ARTICLE 9. GENERAL PROVISIONS
Section 9.01. Any notices to be given hereunder by either party to the other may be affected either by personal delivery in writing or by mail, registered or certified, postage prepared with return receipt requested. Mailed notices shall be addressed to the parties at the addresses appearing in the introductory paragraph of this agreement, but each party may change the address by written notice in accordance with this paragraph. Notices delivered personally will be deemed communicated as of actual receipt; mailed notices will be deemed communicated as of two days after mailing.
Entire Agreement of the Parties
Section 9.02. This agreement supersedes any and all agreement, either oral or written, between the parties hereto with respect to the rendering of services by Contractor for Client and contains all the covenants and agreements between the parties with respect to the rendering of such services in any manner whatsoever.
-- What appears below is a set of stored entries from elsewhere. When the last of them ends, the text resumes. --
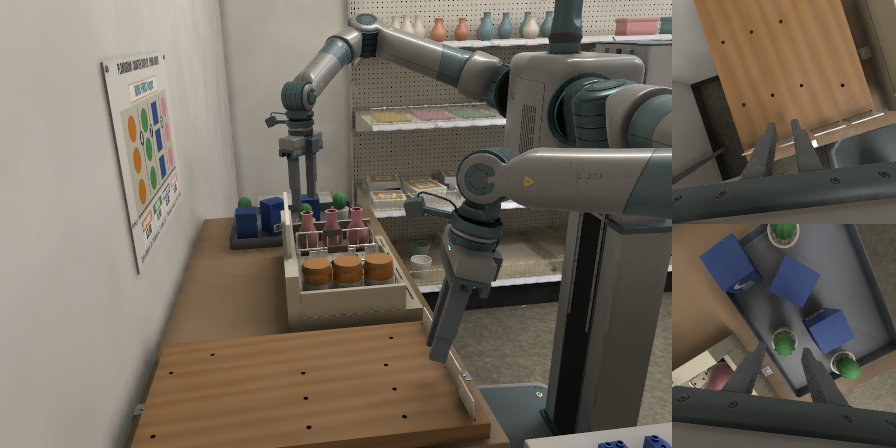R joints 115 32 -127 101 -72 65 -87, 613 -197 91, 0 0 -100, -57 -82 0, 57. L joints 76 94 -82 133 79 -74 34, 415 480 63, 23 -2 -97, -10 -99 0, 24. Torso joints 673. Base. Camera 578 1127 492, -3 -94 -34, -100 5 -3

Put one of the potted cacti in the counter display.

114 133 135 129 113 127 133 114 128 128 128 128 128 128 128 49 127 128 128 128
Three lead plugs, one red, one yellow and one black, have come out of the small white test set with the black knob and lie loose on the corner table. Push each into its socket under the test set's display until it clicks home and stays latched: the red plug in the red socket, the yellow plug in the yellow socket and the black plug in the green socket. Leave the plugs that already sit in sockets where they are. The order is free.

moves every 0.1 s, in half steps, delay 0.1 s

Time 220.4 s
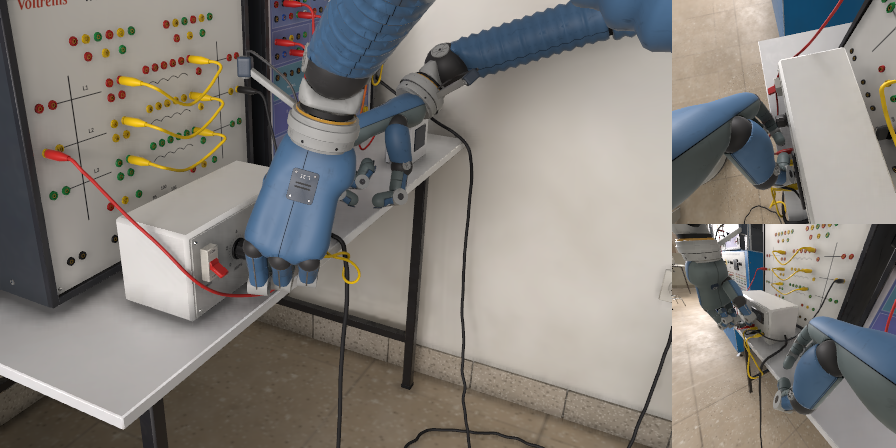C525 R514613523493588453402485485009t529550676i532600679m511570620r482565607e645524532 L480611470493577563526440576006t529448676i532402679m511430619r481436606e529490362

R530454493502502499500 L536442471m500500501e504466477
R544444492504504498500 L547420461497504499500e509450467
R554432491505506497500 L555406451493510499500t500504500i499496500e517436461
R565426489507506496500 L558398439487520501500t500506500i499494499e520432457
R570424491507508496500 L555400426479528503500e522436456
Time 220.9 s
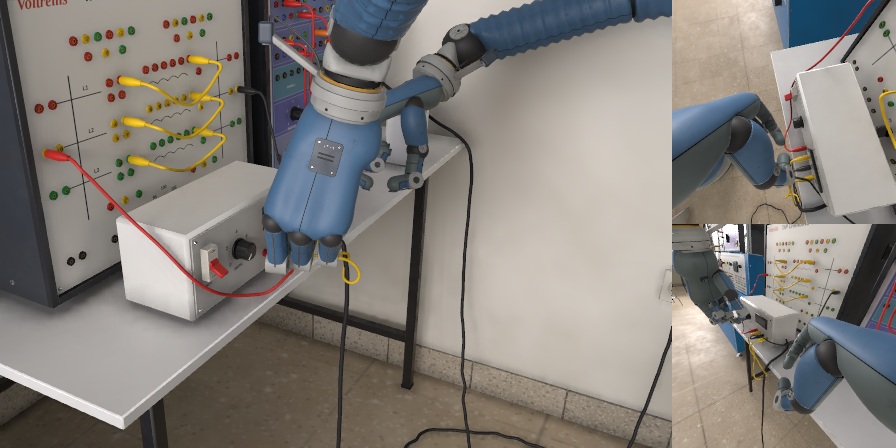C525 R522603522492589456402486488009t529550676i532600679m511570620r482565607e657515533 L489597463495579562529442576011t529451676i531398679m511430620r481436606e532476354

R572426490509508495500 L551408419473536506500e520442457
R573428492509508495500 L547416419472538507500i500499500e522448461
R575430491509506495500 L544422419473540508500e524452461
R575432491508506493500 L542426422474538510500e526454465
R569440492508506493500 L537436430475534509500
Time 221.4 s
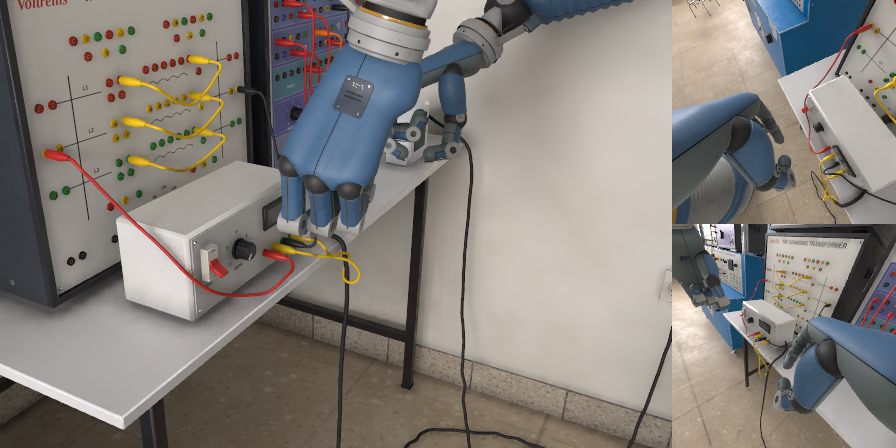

Each party to this agreement acknowledges that no representations, inducements, promises, or agreements, orally or otherwise, have been made by any party, or anyone acting on behalf of any party, which are not embodied herein, and that no other agreement, statement, or promise not contained in this agreement shall be valid or binding. Any modification of this agreement will be effective only if it is in writing signed by the party to be charged.
Section 9.03. If any provision in this agreement is held by a court of competent jurisdiction to be invalid, void, or unenforceable, the remaining provisions will nevertheless continue in full force without being impaired or invalidated in any way.
Section 9.04. If any action at law or in equity, including an action for declaratory relief, is brought to enforce or interpret the provisions of this agreement, the prevailing party will be entitled to reasonable attorneys’ fees, which may be set by the court in the same action or in a separate action brought for that purpose, in addition to any other relief to which that party may be entitled.
Section 9.05. This agreement will be governed by and construed in accordance with the laws of the State of California.
Executed at San Diego, California, on the date and year first above written.